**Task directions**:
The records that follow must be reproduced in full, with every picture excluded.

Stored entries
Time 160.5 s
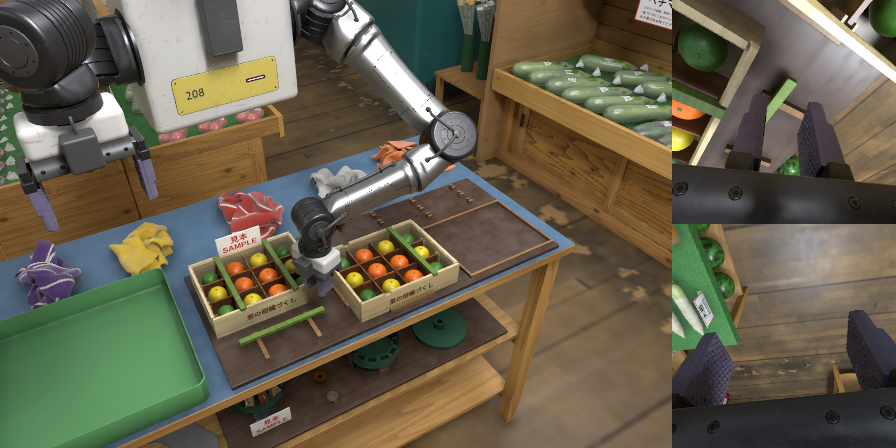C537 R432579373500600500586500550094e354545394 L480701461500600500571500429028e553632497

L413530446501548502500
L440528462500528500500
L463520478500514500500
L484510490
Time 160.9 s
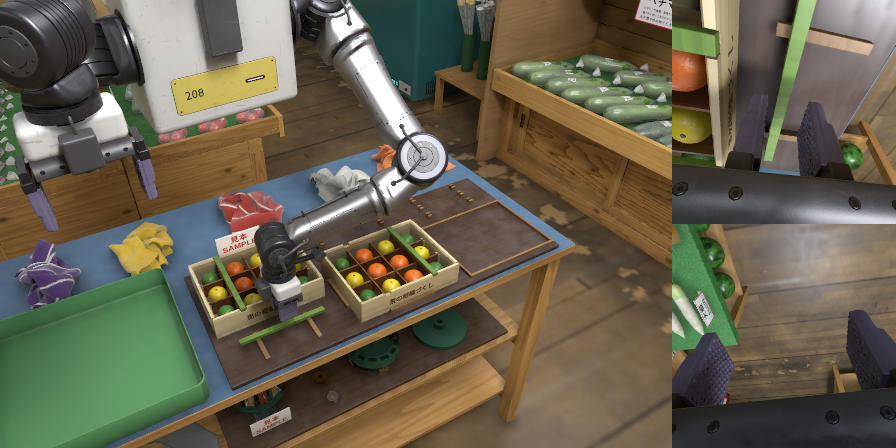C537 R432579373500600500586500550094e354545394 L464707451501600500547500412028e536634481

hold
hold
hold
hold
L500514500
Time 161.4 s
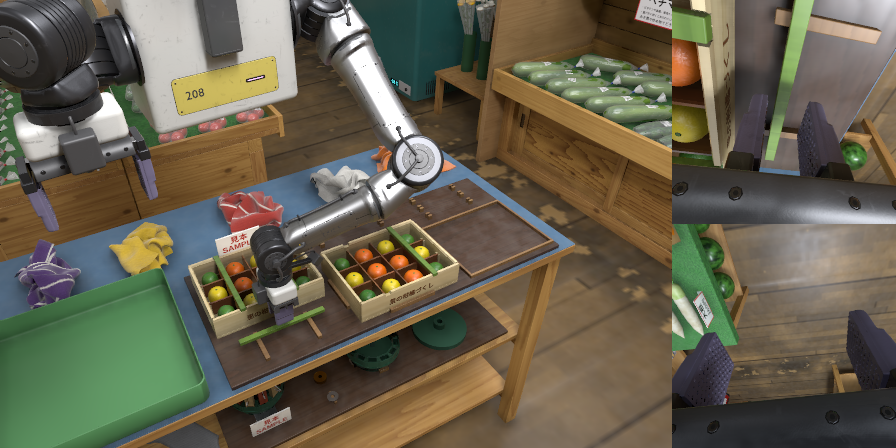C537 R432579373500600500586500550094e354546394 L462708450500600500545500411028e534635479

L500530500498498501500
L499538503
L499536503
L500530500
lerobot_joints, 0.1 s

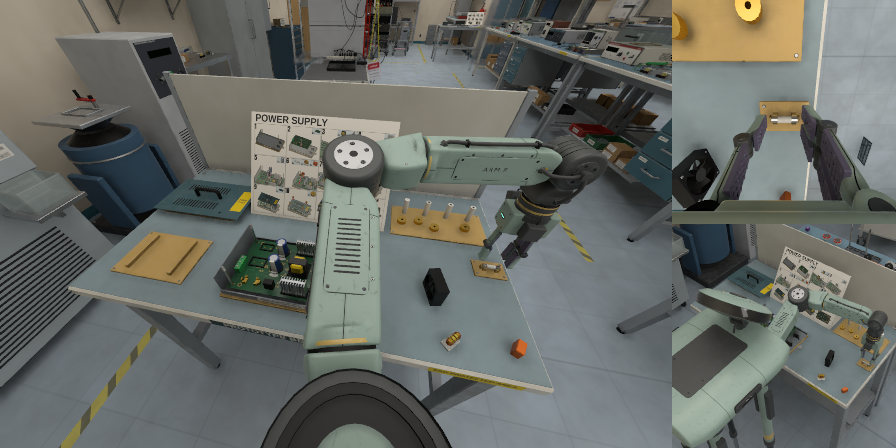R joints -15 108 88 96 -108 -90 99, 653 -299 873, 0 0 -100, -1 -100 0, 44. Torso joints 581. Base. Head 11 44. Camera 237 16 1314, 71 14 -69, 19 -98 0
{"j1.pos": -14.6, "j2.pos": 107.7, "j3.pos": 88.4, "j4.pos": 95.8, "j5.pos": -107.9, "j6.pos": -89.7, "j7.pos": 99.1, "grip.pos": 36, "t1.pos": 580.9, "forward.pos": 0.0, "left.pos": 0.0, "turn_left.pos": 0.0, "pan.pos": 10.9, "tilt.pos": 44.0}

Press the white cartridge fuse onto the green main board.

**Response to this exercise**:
Time 160.5 s
C537 R432579373500600500586500550094e354545394 L480701461500600500571500429028e553632497

L413530446501548502500
L440528462500528500500
L463520478500514500500
L484510490
Time 160.9 s
C537 R432579373500600500586500550094e354545394 L464707451501600500547500412028e536634481

hold
hold
hold
hold
L500514500
Time 161.4 s
C537 R432579373500600500586500550094e354546394 L462708450500600500545500411028e534635479

L500530500498498501500
L499538503
L499536503
L500530500
lerobot_joints, 0.1 s

R joints -15 108 88 96 -108 -90 99, 653 -299 873, 0 0 -100, -1 -100 0, 44. Torso joints 581. Base. Head 11 44. Camera 237 16 1314, 71 14 -69, 19 -98 0
{"j1.pos": -14.6, "j2.pos": 107.7, "j3.pos": 88.4, "j4.pos": 95.8, "j5.pos": -107.9, "j6.pos": -89.7, "j7.pos": 99.1, "grip.pos": 36, "t1.pos": 580.9, "forward.pos": 0.0, "left.pos": 0.0, "turn_left.pos": 0.0, "pan.pos": 10.9, "tilt.pos": 44.0}

Press the white cartridge fuse onto the green main board.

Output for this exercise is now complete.